Figure 3.

NSC‐34 cells became more sensitive to ferroptosis upon differentiation. (A) Comparison of ferroptosis sensitivity between NSC‐34 cells grown in normal and differentiation media. Cell viability was determined by fluorimetry using resazurin dye. (B) Same as in (A) except that cell viability was determined by luminometry using RealTime‐Glo reagent. (C) Upon differentiation, NSC‐34 cells became sensitive to staurosporine treatment as well, which indicates that sensitization effect is not specific to ferroptotic cell death. (D) Low serum (1%) in differentiation media caused ferroptosis sensitization in NSC‐34 cells. (E) NSC‐34 cells became sensitive to ferroptosis in all four differentiation conditions because they all contain low serum.
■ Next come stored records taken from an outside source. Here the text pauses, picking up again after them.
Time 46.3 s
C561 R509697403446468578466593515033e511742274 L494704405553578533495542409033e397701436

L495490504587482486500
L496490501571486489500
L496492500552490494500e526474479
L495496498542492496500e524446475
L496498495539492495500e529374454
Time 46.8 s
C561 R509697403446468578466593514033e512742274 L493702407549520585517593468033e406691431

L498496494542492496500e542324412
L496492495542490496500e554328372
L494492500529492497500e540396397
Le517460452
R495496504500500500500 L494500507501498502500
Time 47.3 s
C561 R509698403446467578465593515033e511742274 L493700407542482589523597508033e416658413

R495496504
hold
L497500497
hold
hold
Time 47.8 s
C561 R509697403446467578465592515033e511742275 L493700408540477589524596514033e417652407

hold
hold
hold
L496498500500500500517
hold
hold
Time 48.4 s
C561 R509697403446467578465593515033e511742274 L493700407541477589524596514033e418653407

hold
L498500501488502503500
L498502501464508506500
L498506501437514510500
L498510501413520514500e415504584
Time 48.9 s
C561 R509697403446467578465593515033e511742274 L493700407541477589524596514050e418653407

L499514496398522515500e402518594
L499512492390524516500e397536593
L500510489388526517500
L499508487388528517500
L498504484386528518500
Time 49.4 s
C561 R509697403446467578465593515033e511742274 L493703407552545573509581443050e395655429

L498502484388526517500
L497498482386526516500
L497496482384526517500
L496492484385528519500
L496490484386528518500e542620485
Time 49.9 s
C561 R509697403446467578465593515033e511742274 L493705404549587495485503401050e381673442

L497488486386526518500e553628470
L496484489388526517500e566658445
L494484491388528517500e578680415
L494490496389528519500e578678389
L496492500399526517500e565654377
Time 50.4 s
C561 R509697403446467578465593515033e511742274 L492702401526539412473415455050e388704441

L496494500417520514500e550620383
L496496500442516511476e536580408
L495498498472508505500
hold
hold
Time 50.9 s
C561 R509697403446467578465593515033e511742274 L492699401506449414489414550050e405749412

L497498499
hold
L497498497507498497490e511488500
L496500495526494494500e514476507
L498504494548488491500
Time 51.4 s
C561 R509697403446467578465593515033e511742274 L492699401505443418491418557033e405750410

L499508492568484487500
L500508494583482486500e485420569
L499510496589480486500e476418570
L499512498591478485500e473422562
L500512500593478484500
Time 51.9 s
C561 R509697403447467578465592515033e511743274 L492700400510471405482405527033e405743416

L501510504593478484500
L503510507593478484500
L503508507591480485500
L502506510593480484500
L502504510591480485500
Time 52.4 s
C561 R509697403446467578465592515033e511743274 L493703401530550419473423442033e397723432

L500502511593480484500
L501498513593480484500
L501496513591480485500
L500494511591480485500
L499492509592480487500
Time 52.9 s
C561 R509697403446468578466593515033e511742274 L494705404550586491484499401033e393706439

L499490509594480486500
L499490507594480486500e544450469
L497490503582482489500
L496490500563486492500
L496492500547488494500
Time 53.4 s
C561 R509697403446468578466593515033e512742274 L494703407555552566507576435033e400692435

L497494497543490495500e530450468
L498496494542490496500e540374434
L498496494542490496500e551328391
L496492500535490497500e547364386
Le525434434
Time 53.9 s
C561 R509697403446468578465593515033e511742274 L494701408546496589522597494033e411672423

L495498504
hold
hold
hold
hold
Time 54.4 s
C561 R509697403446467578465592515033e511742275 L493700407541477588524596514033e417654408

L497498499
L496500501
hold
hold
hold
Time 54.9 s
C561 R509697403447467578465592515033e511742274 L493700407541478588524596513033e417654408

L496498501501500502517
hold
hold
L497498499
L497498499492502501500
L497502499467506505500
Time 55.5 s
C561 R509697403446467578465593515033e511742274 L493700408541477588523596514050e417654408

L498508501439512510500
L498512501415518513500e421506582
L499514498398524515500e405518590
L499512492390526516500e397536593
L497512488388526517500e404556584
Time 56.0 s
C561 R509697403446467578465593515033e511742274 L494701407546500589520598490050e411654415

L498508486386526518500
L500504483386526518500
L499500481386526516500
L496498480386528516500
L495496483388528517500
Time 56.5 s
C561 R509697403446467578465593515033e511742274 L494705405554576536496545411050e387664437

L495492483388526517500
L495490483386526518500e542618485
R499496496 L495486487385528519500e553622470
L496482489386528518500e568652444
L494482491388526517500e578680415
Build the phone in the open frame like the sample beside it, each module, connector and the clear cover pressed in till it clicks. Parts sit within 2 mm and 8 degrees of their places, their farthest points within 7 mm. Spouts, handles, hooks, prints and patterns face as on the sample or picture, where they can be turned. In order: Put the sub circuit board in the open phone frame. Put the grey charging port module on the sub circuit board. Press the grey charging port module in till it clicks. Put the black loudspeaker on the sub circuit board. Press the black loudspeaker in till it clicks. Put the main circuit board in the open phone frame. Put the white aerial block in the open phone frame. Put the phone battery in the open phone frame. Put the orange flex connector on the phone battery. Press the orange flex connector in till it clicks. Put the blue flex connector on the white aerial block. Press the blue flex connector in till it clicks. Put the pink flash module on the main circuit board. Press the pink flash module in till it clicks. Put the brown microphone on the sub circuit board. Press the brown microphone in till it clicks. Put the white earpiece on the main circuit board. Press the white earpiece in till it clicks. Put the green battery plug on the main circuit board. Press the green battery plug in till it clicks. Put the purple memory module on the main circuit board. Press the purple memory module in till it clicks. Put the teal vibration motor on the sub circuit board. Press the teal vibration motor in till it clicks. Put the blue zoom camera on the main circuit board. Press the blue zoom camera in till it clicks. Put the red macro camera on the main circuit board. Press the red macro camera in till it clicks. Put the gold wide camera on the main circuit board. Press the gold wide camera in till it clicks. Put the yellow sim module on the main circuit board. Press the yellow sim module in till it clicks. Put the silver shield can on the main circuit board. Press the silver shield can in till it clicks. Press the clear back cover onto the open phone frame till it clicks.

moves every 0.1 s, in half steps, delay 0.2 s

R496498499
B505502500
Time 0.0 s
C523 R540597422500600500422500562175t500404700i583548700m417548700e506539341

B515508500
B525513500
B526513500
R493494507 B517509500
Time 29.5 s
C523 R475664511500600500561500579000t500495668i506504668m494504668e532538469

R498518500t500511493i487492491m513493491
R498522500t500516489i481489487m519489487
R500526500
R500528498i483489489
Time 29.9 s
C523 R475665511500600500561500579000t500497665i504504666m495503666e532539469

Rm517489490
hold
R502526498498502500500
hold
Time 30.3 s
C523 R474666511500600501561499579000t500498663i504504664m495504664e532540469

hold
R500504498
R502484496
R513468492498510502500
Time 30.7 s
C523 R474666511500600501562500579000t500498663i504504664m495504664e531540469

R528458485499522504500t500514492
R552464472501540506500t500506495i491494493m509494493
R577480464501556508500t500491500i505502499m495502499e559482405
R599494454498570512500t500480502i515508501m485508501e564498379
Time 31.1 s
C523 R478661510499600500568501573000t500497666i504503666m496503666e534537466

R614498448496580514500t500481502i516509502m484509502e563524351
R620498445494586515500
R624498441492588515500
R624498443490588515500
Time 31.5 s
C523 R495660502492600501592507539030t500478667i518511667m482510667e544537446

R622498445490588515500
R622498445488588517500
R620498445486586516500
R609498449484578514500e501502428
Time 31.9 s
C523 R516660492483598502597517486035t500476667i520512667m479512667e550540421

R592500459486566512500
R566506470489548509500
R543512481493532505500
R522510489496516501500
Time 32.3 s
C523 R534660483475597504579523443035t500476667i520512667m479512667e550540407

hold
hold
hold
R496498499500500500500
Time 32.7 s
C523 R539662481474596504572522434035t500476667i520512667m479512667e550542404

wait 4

NSC‐34 cells were treated with indicated amount of lethal compounds for 24 h. Cell viability in (A–E) was determined using resazurin viability dye. Data are presented as mean ± SD; n = 3. (F) Western blot analysis showed GPx4 expression was decreased in differentiation condition while the xCT level did not change. Quantifications of the results are shown in the graph. Data are presented as mean ± SD; n = 3. n.s., not significant; *P < 0.05 by Welch's t test. (G) NSC‐34 cells showed higher level of lipid peroxides in differentiation condition. BODIPY‐C11 dye was used to determine lipid peroxide level.